鴻上尚史さんが、数ある井上ひさし作品の中から、何故『父と暮せば』を選んだのか?……とても感動するエピソードが載っていますので、一読をお勧めします。

【観劇】シャンハイムーン

シャンハイムーン

シャンハイムーン

作: 井上ひさし
演出: 栗山民也
出演: 野村萬斎、広末涼子、鷲尾真知子、土屋佑壱、山崎一、辻萬長
観劇日: 2018年2月22日(木) 13:30
上演時間: 第1部(90分) / 休憩(15分) / 第2部(80分)
劇場: 世田谷パブリックシアター
チケット代: S席 8,600円(G列) [パンフレット代:1,000円]


【感想】

可笑しさの中に、差別や偏見といった問題も孕ませながら、観終わった後、とても暖かな気持ちになる舞台でした。

昭和初期の上海。
蒋介石の国民党から逮捕令が出された魯迅夫妻(野村萬斎さん、広末涼子さん)は、親交のあった内山書店(店主・完造:辻萬長さん、妻・みき:鷲尾真知子さん)の二階に避難します。
様々な病気にかかりながら、大の医者嫌いのために治療しようとしない魯迅を何とかしようと、魯迅のファンでもある医師・須藤(山崎一さん)や歯科医・奥田(土屋佑壱さん)が内山夫妻と奮闘しますが……。

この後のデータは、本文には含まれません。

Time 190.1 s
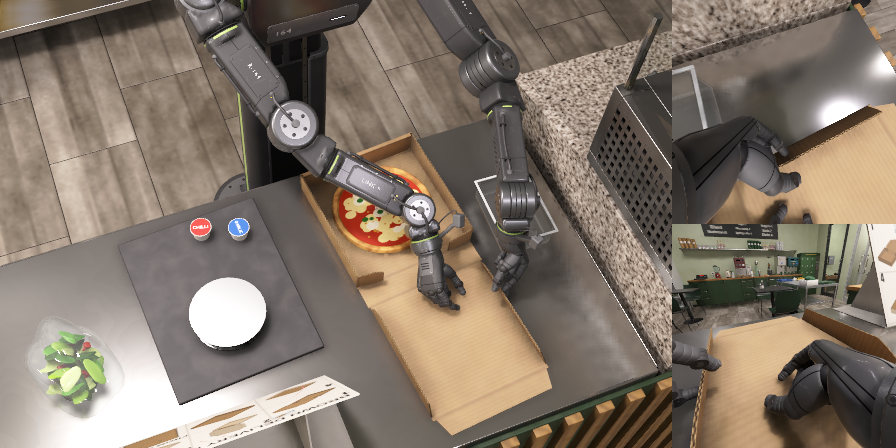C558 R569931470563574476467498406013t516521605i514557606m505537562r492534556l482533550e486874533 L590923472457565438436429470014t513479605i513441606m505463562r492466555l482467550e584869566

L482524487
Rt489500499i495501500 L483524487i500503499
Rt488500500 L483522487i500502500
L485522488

当然、魯迅を中心とした話になるのですが、魯迅が主役というよりは、その周りの4人の物語のようにも見えます。

特に、山崎一さんが良かったです。
魯迅に対して、一緒に日本へ行って療養を勧めるくだりは、本当に魯迅のことを慕い、案じる気持ちが溢れ出て、それ故に熱くなっているのが、ヒシヒシと伝わってきます。

日中関係ということではなく、こんな「人間関係」を築けたら幸せだろうなと思わされました。

※ 上演後は、野村萬斎さん、広末涼子さん、辻萬長さんによるポストトークがありました。
辻萬長さんのお人柄に惚れてしまいました。

劇場で配られたチラシの中に、これを見つけました。
内山書店
内山書店は、今も神保町にあるんですね。